Spark offers a variety of different join types, and in this article we'll take a look at each of them. Afterwards, we'll look at the different strategies used for actually performing these joins.
Join Types The differences in how the join types behave fall along two axes: which rows get included, and which columns get included.
First, lets look at the columns. This is quite simple: there are full joins, left joins, and right joins. The result of a full join will contain all columns from the left dataset, as well as all columns from the right dataset. Left and right joins will result in only the columns from one of the datasets being present in the result.
Next, the question of which rows get returned. For almost all types of join, we specify one or more join keys. These are expressions on two columns which are either true or false.
Typically, this will be an equality check between the two values, but it doesn't have to be. For example, one could specify a join key which matches when a value in the column from the left dataset is strictly greater than a corresponding value in the right dataset. Theoretically, any type of expression will work, so long as it returns a boolean value. The difference between join types comes in how that return value is used, and what happens when the expression cannot be evaluated. For equality joins, this will be the case if one of the rows being evaluated has missing data for the target column.

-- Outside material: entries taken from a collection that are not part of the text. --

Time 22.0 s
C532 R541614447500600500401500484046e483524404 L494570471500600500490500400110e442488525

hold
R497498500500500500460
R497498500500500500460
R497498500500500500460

One way is the Inner Join. Here, a row is present in the result only if the rows from both dataset match the join expression.

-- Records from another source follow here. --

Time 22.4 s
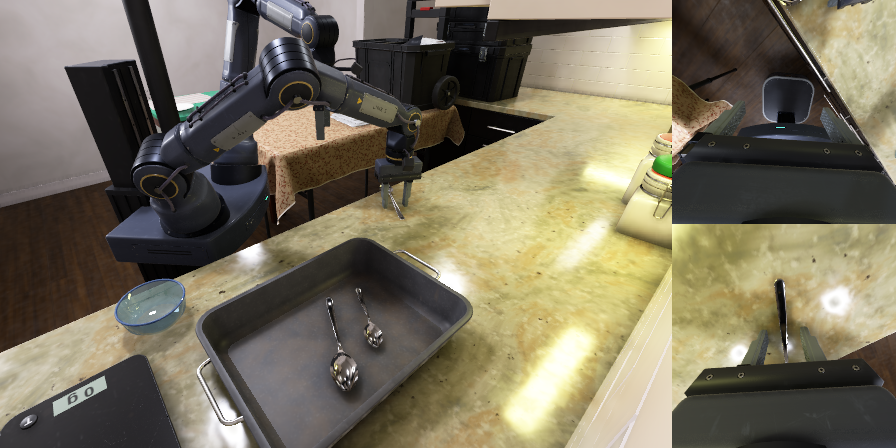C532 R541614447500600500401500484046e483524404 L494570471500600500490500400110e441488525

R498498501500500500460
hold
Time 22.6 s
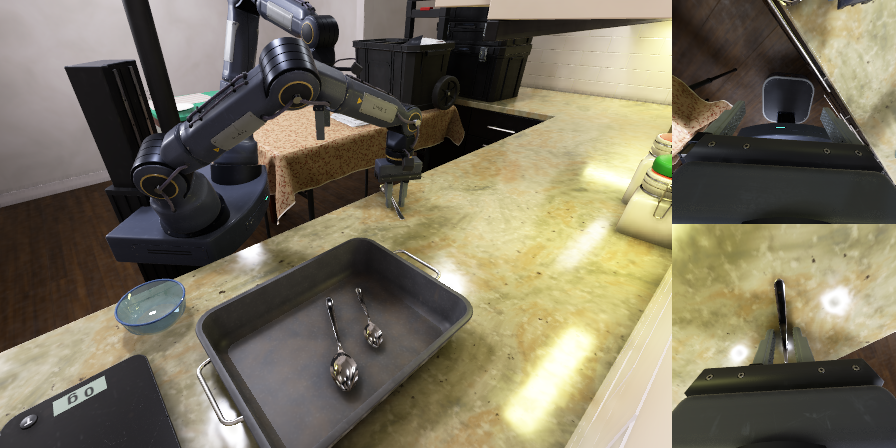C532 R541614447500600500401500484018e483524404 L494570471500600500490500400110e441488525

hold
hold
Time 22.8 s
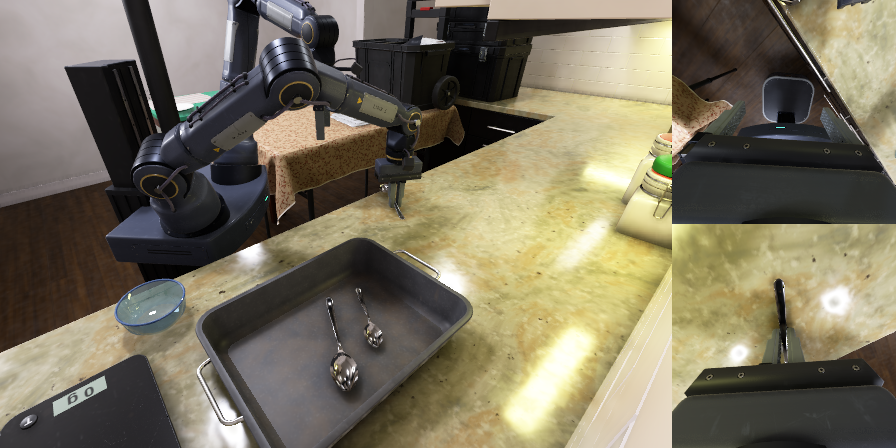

The Full Join is quite different. It will include all rows in which exist in either one of the two datasets. If there are missing values, they will also be missing in the result. This type of join is also called an Outer Join or Full Outer Join. Outer Joins can also be one-sided, as discussed previously.
In the image to the right, we see a Left Outer Join. Here, all rows from the left dataset are included, as well as all rows from the right dataset which match rows in the left dataset. Rows in the right dataset which do not match any rows in the left dataset are discarded.
A variation on this type of join is the Semi Join. A Left Semi Join will return the same rows as a Left Outer Join, but will include only the columns present in the left dataset, whereas the Left Outer Join will include all columns from both datasets. Spark does not explicitly support Right SemiJoins, but the same effect can be achieved by using a Left Semi Join and swapping the datasets around.
A further type of join is the Anti Join. Anti Joins are always one- sided, and again we'll use a Left Anti Join as the example. With this type of join, all the rows from the left dataset are included, except those which have matching values in the right dataset. As with Semi Joins, Spark does not offer a Right Anti Join, but you can just swap the datasets.
There is one more join type: the Cross Join. This returns a Cartesian product of the two datasets, which means that it will contain each possible pair of rows from the two datasets. The size of the result is the size of the left dataset, multiplied by the size of the right dataset. Cross joins can get extremely large very quickly unless one or both datasets are tiny. No join keys are required to perform a Cross Join.
Join Strategies All the different join types listed above specify the logic of a join. If we were working on a simple database system, that would be the end of it. However, due to Spark's distributed nature, there are several different ways that it can actually perform these joins, each having their own pros and cons.
The simplest (and also least efficient) strategy is Broadcast Nested Loop. The idea is very simple: compare all the pairs of records in the two datasets, and evaluates the join expression(s) for each of them. This strategy requires that one of the datasets is broadcast (more on broadcasting later), which can result in nodes running out of memory if the datasets are too large. The advantage of this strategy is that it can work on any type of join, and any join expression. Unfortunately, it is unsafe (because of the risk of running out of memory) and very inefficient, and therefore Spark only uses it as a last resort if no better options are available.
A slight improvement over the Broadcast Nested Loop is the Cartesian Join, which is really just an optimized version. The main benefit of using the Cartesian Join instead of a Broadcast Nested Loop Join is that the Cartesian does not have the issues with running out of memory. However, the Cartesian Join strategy only works for Inner Joins.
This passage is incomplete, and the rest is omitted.